The latest PMI data reflects Dubai’s dynamic entrepreneurial landscape, its globally competitive offerings for businesses, and the confidence that local, regional and global investors have in its growth prospects, business analysts said.

David Owen, an economist at S&P Global Market Intelligence, said Dubai's non-oil private sector registered the fastest rise in output in three years in July, supported by another solid increase in new business and promotional activity.

"Input price inflation remained among the fastest on record despite slowing from June's 53-month high. Fuel prices again impacted firms' costs, notably in the travel & tourism sector where input prices rose the most since this index began in 2015,” said Owen.

The PMI survey also indicates an easing of cost inflationary pressures after June had seen the fastest rise in input prices in nearly four-and-a-half years. Non-oil private sector growth has strengthened five times in the past six months, and the PMI remained above its long-run average of 54.5 in the latest period.

While most firms reported successful marketing activities, including promotions, and discounting to stimulate sales, travel & tourism firms reported the fastest rise in prices charged since March 2017. Despite the growth of new business receipts easing from June's near-three-year high, it was still a sharp expansion overall in July, the PMI report said.

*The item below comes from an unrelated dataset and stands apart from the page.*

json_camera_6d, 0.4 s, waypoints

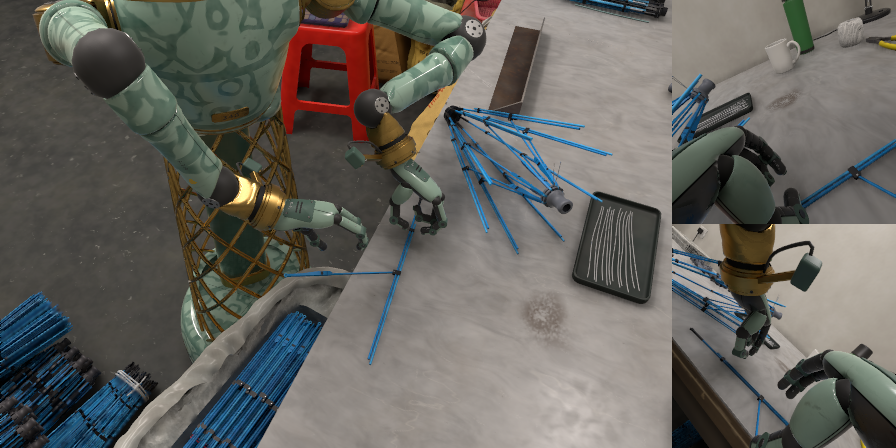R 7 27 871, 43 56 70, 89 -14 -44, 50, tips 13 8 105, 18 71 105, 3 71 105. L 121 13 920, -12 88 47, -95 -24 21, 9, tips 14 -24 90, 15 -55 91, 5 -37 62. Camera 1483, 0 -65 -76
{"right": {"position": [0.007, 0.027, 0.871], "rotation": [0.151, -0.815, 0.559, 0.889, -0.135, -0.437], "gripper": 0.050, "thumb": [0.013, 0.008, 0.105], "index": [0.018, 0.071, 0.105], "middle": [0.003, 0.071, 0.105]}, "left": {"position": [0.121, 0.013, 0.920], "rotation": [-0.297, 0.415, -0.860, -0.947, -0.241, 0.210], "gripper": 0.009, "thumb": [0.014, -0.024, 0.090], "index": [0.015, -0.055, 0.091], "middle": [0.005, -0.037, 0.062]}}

July’s job creation rate was the joint fastest registered in 2022 so far. The month’s data also suggested longer average supply chain lead times for non-energy private sector firms, marking the first deterioration in vendor performance since December 2021, contributing to a renewed decline in input stocks, the report said.

Market observers believe that the outlook for Dubai’s retail sector has been improving steadily over the past months. Data from the Dubai Chamber of Commerce and Industry forecasts that UAE retail sales will grow by 6.6 per cent annually to reach Dh258 billion by 2025. After two years of economic uncertainty, retail is on an upward trajectory driven by increased consumer spending.

Observers predict that the total household spending would grow to Dh463.3 billion in 2022 from Dh447.3 billion in 2021. A remarkable surge in retail spending levels, an upswing in international tourism, increased construction activity, a rapidly growing population, and an upturn in personal disposable income are expected to drive robust growth in long-term retail spending and investment, according to experts.

Owen said July saw rising pressure on firms' selling prices.

“Although overall charges levied for goods and services were broadly unchanged since June, it ended a 12-month sequence of discounting,” he said.